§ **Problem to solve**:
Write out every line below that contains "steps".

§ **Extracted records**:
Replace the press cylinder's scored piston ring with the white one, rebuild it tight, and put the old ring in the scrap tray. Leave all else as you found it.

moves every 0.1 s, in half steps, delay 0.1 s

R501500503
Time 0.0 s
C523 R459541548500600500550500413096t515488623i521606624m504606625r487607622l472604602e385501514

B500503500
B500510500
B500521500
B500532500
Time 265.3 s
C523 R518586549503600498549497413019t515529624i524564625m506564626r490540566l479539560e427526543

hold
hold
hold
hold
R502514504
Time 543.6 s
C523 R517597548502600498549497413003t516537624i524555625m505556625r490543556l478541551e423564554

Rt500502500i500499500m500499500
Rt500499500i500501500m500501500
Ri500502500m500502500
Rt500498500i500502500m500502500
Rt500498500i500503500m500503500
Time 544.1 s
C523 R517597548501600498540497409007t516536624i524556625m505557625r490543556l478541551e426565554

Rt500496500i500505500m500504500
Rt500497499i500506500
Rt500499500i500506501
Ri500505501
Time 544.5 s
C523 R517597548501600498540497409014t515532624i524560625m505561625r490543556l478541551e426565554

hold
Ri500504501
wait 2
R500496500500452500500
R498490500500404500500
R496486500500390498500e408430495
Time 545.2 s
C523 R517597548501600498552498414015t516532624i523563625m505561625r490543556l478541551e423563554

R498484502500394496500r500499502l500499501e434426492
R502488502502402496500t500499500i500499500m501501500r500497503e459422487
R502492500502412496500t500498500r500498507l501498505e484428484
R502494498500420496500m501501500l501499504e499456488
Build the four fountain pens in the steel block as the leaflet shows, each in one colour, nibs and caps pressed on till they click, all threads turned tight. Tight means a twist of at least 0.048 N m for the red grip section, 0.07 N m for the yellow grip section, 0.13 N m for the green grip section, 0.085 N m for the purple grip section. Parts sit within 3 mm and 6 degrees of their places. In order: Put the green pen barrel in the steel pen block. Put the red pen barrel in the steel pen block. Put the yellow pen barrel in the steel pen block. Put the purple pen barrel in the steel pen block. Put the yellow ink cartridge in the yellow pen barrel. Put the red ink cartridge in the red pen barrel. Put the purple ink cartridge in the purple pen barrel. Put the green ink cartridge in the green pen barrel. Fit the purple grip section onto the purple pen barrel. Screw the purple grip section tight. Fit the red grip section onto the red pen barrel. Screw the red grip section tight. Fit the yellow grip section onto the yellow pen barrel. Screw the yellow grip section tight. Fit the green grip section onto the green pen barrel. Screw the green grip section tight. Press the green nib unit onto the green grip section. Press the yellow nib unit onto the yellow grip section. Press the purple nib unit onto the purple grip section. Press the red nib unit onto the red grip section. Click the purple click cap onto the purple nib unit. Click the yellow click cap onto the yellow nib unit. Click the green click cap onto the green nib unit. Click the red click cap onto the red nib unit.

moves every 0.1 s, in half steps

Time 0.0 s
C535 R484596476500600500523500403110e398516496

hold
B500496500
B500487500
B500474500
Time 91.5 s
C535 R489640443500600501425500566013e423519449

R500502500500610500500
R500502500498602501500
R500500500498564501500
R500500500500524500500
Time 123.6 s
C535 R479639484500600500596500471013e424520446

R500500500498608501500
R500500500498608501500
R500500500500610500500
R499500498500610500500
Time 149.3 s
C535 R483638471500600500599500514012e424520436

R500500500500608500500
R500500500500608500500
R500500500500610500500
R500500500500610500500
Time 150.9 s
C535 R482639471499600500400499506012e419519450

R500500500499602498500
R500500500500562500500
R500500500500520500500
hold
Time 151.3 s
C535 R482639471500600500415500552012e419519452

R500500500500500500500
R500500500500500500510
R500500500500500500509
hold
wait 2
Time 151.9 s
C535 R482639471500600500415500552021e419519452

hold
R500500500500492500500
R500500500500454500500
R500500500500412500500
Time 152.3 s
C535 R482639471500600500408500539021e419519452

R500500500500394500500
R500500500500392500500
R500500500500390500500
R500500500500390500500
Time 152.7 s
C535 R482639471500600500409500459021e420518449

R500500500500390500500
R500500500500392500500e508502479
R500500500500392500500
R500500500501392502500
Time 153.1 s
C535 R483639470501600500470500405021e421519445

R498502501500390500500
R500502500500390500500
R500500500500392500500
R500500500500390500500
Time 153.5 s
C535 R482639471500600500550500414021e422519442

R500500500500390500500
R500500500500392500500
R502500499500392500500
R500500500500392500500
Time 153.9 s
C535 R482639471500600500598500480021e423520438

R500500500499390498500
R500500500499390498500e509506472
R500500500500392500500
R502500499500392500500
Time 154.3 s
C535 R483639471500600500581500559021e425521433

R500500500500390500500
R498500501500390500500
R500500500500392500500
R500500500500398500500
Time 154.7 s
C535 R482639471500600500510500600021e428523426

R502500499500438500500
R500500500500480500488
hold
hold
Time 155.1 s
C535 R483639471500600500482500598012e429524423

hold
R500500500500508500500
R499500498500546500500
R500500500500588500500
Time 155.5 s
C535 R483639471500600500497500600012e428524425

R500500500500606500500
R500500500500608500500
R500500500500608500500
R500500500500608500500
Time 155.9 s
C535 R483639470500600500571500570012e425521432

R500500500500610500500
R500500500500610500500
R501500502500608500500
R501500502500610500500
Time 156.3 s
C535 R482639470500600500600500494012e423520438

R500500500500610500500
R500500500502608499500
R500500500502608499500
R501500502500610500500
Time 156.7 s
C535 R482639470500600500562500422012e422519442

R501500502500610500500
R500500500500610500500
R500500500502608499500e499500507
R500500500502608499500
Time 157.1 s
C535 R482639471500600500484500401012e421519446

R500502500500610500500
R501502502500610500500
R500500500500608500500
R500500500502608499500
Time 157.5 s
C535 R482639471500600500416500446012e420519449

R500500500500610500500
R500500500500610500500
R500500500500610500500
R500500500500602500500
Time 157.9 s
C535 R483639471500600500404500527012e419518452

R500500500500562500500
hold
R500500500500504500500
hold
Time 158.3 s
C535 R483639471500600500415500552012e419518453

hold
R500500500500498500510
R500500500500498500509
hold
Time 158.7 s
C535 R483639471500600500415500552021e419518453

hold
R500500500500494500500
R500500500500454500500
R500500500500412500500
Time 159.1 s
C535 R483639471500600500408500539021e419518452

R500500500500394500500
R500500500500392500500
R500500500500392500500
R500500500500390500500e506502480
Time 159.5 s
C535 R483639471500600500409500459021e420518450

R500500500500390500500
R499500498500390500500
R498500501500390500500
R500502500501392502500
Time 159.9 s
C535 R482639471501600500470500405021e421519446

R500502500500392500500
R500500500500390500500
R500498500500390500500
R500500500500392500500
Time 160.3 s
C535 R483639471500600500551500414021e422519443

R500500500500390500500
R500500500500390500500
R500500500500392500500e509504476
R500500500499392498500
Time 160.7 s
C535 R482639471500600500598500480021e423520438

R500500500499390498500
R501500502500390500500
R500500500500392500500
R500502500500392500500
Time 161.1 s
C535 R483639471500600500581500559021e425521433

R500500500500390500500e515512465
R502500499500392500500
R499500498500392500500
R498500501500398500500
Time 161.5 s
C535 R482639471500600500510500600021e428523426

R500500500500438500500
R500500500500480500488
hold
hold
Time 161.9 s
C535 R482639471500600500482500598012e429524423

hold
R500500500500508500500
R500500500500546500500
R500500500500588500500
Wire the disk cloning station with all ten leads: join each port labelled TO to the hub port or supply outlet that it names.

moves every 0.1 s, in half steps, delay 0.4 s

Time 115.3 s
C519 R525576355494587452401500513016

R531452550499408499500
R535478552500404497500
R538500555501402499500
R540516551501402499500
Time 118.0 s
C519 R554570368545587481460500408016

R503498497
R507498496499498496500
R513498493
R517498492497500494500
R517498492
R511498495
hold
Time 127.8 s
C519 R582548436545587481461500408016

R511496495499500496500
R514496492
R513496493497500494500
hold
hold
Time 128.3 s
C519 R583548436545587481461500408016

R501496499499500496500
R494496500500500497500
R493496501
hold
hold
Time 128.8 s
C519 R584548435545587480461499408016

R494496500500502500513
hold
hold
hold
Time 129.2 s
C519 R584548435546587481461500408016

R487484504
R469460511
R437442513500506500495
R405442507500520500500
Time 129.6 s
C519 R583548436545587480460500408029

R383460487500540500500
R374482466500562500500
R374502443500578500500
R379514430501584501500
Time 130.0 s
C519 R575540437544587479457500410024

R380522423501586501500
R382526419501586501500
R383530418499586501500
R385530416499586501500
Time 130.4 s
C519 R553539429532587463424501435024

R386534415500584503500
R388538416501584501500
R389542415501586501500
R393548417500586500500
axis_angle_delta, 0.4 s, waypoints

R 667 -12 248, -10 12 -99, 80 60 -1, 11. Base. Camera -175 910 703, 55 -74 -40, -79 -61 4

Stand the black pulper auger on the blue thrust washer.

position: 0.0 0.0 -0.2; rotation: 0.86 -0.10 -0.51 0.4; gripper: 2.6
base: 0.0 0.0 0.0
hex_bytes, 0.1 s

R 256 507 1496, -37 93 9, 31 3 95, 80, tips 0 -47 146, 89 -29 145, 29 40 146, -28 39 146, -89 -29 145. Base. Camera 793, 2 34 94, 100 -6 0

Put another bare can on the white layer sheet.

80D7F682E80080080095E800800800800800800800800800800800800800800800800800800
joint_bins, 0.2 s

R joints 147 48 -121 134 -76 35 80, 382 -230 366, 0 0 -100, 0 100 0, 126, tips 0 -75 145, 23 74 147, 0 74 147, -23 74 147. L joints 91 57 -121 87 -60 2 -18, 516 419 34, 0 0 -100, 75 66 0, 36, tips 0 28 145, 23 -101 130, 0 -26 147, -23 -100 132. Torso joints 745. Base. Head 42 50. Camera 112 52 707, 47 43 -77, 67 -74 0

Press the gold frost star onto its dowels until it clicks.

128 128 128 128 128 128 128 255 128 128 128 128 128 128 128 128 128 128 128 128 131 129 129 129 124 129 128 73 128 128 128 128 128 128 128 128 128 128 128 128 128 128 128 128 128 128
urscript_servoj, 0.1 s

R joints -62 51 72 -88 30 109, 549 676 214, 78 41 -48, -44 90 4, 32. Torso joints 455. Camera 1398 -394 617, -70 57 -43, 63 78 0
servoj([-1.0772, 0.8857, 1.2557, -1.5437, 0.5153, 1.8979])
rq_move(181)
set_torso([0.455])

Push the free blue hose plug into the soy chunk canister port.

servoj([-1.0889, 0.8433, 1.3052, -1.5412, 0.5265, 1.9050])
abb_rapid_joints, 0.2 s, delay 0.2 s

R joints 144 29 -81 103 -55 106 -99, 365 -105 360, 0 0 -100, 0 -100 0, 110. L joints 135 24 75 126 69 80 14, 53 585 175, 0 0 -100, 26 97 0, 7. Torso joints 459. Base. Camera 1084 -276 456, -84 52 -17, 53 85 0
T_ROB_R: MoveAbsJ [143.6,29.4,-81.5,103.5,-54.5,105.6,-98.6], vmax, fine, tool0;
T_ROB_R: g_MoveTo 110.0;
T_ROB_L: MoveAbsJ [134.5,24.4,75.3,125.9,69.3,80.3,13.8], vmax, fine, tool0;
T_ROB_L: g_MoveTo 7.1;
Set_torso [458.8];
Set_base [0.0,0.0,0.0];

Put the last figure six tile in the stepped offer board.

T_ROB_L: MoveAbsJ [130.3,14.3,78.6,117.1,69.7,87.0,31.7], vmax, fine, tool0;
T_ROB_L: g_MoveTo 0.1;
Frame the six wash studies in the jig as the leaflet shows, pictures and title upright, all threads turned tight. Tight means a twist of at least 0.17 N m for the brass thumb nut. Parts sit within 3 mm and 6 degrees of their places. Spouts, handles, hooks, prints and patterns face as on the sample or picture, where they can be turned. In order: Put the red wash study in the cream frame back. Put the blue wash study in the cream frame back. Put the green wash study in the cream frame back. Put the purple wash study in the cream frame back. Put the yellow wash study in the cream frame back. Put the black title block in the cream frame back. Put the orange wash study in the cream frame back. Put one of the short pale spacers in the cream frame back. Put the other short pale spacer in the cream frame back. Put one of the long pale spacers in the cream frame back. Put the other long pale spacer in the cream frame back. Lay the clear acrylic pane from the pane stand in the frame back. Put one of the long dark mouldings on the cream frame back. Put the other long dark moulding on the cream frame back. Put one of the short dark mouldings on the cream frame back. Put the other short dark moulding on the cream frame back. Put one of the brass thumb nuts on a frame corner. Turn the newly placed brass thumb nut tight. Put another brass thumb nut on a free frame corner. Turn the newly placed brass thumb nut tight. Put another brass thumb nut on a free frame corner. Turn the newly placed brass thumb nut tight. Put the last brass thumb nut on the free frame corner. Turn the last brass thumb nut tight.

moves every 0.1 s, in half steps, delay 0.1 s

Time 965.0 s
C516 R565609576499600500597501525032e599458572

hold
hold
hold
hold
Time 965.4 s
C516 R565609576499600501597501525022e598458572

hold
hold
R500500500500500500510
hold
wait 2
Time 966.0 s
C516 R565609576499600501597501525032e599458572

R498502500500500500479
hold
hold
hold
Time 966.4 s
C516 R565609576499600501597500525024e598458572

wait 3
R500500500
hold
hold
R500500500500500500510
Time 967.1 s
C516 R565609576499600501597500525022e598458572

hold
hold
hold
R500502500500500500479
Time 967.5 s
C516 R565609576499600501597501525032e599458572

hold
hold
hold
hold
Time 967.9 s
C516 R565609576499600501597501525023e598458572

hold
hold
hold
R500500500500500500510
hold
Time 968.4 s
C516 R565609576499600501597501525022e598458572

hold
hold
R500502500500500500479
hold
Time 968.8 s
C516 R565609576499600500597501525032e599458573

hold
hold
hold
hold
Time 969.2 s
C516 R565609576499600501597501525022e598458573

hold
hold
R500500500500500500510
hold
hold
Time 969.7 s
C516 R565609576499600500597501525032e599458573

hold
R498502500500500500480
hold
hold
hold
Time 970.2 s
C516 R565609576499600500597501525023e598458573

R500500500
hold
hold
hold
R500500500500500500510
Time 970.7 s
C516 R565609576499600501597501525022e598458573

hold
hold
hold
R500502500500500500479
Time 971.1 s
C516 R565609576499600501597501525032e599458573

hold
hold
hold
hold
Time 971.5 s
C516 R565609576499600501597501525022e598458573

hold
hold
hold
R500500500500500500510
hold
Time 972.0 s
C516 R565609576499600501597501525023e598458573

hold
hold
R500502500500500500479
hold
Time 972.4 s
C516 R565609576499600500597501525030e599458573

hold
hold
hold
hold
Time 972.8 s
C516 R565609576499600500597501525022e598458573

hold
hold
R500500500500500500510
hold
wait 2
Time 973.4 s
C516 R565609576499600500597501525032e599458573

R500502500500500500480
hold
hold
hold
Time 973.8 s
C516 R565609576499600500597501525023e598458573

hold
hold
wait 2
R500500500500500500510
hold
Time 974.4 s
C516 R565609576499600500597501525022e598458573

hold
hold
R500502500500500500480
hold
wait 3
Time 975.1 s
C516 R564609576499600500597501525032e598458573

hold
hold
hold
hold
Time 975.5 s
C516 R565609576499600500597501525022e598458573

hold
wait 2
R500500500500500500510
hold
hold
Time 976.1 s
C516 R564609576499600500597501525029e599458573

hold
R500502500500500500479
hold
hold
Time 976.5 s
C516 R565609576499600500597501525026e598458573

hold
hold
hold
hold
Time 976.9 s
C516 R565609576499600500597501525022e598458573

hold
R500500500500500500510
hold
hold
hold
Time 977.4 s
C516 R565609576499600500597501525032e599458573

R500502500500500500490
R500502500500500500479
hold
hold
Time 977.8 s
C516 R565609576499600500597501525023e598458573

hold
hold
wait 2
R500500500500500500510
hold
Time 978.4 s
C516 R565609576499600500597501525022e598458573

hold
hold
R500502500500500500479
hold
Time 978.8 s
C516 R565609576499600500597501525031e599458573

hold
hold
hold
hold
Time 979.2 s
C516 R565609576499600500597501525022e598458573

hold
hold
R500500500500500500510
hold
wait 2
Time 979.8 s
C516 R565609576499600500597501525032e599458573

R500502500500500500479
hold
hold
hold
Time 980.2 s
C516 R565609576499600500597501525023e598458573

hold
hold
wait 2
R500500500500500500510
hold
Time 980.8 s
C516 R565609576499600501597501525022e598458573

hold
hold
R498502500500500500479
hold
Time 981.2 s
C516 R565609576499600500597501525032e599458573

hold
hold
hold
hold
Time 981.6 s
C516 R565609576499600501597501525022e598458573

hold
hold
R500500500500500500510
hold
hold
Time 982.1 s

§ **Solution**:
moves every 0.1 s, in half steps, delay 0.1 s
moves every 0.1 s, in half steps
moves every 0.1 s, in half steps, delay 0.4 s
moves every 0.1 s, in half steps, delay 0.1 s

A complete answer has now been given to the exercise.